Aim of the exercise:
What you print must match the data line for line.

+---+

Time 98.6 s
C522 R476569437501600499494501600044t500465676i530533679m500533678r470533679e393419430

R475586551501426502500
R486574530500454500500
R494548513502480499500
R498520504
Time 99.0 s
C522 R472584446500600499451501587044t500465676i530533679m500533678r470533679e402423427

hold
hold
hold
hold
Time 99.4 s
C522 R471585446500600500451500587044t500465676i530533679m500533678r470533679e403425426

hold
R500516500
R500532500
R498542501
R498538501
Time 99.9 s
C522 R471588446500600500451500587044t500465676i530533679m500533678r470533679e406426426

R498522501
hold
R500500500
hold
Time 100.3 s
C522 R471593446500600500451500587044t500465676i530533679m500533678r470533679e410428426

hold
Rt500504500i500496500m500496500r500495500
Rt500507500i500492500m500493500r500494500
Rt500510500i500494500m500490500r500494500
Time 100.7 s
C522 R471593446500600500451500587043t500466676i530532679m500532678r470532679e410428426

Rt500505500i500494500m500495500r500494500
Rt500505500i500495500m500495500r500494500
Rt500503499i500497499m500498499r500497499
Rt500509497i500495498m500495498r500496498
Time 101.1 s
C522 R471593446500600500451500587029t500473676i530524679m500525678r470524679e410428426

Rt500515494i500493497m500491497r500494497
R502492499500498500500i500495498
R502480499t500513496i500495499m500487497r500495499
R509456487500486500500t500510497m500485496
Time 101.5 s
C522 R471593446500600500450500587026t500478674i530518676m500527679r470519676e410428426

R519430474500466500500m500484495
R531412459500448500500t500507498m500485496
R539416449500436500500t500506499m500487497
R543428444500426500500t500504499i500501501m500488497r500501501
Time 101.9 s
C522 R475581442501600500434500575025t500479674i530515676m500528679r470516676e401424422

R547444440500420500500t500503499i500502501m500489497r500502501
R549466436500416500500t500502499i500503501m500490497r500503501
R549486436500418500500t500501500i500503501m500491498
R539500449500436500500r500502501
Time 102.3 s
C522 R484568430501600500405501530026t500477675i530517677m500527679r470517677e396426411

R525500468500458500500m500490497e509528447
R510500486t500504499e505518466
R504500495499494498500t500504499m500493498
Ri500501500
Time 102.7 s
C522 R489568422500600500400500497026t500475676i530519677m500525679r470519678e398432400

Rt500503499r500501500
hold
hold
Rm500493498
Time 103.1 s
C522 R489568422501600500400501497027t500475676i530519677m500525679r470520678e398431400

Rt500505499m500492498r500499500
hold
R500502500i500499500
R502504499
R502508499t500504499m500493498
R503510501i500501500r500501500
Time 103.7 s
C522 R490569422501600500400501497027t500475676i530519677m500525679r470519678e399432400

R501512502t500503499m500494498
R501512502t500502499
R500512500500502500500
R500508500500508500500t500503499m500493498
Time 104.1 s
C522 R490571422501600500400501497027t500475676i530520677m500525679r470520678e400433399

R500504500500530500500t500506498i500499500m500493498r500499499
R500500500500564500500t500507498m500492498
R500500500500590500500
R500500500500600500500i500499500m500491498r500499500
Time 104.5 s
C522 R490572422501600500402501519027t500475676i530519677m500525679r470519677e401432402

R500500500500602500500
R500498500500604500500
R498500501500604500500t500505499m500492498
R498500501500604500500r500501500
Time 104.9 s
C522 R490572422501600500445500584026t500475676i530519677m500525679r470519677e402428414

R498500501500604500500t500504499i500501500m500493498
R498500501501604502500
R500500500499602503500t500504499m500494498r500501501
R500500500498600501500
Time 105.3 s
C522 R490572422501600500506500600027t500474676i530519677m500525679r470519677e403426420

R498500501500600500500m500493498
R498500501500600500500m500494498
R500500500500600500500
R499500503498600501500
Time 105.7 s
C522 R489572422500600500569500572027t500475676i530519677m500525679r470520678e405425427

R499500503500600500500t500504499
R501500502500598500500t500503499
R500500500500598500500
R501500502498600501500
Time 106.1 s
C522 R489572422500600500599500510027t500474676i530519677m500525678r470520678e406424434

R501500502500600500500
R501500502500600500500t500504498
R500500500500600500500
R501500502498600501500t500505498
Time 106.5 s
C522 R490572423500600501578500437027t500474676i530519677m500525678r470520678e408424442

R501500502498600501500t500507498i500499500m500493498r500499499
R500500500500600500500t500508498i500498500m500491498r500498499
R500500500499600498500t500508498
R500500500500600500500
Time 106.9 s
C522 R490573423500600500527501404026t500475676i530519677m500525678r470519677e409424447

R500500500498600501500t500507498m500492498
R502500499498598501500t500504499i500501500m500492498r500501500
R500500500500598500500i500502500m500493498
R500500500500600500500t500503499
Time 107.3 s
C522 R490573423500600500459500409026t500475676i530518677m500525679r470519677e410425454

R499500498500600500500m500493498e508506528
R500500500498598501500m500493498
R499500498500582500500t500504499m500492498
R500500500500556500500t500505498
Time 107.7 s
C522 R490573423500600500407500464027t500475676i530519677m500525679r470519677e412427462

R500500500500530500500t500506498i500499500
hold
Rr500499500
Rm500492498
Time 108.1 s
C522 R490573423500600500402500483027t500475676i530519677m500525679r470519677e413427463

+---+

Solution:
Time 98.6 s
C522 R476569437501600499494501600044t500465676i530533679m500533678r470533679e393419430

R475586551501426502500
R486574530500454500500
R494548513502480499500
R498520504
Time 99.0 s
C522 R472584446500600499451501587044t500465676i530533679m500533678r470533679e402423427

hold
hold
hold
hold
Time 99.4 s
C522 R471585446500600500451500587044t500465676i530533679m500533678r470533679e403425426

hold
R500516500
R500532500
R498542501
R498538501
Time 99.9 s
C522 R471588446500600500451500587044t500465676i530533679m500533678r470533679e406426426

R498522501
hold
R500500500
hold
Time 100.3 s
C522 R471593446500600500451500587044t500465676i530533679m500533678r470533679e410428426

hold
Rt500504500i500496500m500496500r500495500
Rt500507500i500492500m500493500r500494500
Rt500510500i500494500m500490500r500494500
Time 100.7 s
C522 R471593446500600500451500587043t500466676i530532679m500532678r470532679e410428426

Rt500505500i500494500m500495500r500494500
Rt500505500i500495500m500495500r500494500
Rt500503499i500497499m500498499r500497499
Rt500509497i500495498m500495498r500496498
Time 101.1 s
C522 R471593446500600500451500587029t500473676i530524679m500525678r470524679e410428426

Rt500515494i500493497m500491497r500494497
R502492499500498500500i500495498
R502480499t500513496i500495499m500487497r500495499
R509456487500486500500t500510497m500485496
Time 101.5 s
C522 R471593446500600500450500587026t500478674i530518676m500527679r470519676e410428426

R519430474500466500500m500484495
R531412459500448500500t500507498m500485496
R539416449500436500500t500506499m500487497
R543428444500426500500t500504499i500501501m500488497r500501501
Time 101.9 s
C522 R475581442501600500434500575025t500479674i530515676m500528679r470516676e401424422

R547444440500420500500t500503499i500502501m500489497r500502501
R549466436500416500500t500502499i500503501m500490497r500503501
R549486436500418500500t500501500i500503501m500491498
R539500449500436500500r500502501
Time 102.3 s
C522 R484568430501600500405501530026t500477675i530517677m500527679r470517677e396426411

R525500468500458500500m500490497e509528447
R510500486t500504499e505518466
R504500495499494498500t500504499m500493498
Ri500501500
Time 102.7 s
C522 R489568422500600500400500497026t500475676i530519677m500525679r470519678e398432400

Rt500503499r500501500
hold
hold
Rm500493498
Time 103.1 s
C522 R489568422501600500400501497027t500475676i530519677m500525679r470520678e398431400

Rt500505499m500492498r500499500
hold
R500502500i500499500
R502504499
R502508499t500504499m500493498
R503510501i500501500r500501500
Time 103.7 s
C522 R490569422501600500400501497027t500475676i530519677m500525679r470519678e399432400

R501512502t500503499m500494498
R501512502t500502499
R500512500500502500500
R500508500500508500500t500503499m500493498
Time 104.1 s
C522 R490571422501600500400501497027t500475676i530520677m500525679r470520678e400433399

R500504500500530500500t500506498i500499500m500493498r500499499
R500500500500564500500t500507498m500492498
R500500500500590500500
R500500500500600500500i500499500m500491498r500499500
Time 104.5 s
C522 R490572422501600500402501519027t500475676i530519677m500525679r470519677e401432402

R500500500500602500500
R500498500500604500500
R498500501500604500500t500505499m500492498
R498500501500604500500r500501500
Time 104.9 s
C522 R490572422501600500445500584026t500475676i530519677m500525679r470519677e402428414

R498500501500604500500t500504499i500501500m500493498
R498500501501604502500
R500500500499602503500t500504499m500494498r500501501
R500500500498600501500
Time 105.3 s
C522 R490572422501600500506500600027t500474676i530519677m500525679r470519677e403426420

R498500501500600500500m500493498
R498500501500600500500m500494498
R500500500500600500500
R499500503498600501500
Time 105.7 s
C522 R489572422500600500569500572027t500475676i530519677m500525679r470520678e405425427

R499500503500600500500t500504499
R501500502500598500500t500503499
R500500500500598500500
R501500502498600501500
Time 106.1 s
C522 R489572422500600500599500510027t500474676i530519677m500525678r470520678e406424434

R501500502500600500500
R501500502500600500500t500504498
R500500500500600500500
R501500502498600501500t500505498
Time 106.5 s
C522 R490572423500600501578500437027t500474676i530519677m500525678r470520678e408424442

R501500502498600501500t500507498i500499500m500493498r500499499
R500500500500600500500t500508498i500498500m500491498r500498499
R500500500499600498500t500508498
R500500500500600500500
Time 106.9 s
C522 R490573423500600500527501404026t500475676i530519677m500525678r470519677e409424447

R500500500498600501500t500507498m500492498
R502500499498598501500t500504499i500501500m500492498r500501500
R500500500500598500500i500502500m500493498
R500500500500600500500t500503499
Time 107.3 s
C522 R490573423500600500459500409026t500475676i530518677m500525679r470519677e410425454

R499500498500600500500m500493498e508506528
R500500500498598501500m500493498
R499500498500582500500t500504499m500492498
R500500500500556500500t500505498
Time 107.7 s
C522 R490573423500600500407500464027t500475676i530519677m500525679r470519677e412427462

R500500500500530500500t500506498i500499500
hold
Rr500499500
Rm500492498
Time 108.1 s
C522 R490573423500600500402500483027t500475676i530519677m500525679r470519677e413427463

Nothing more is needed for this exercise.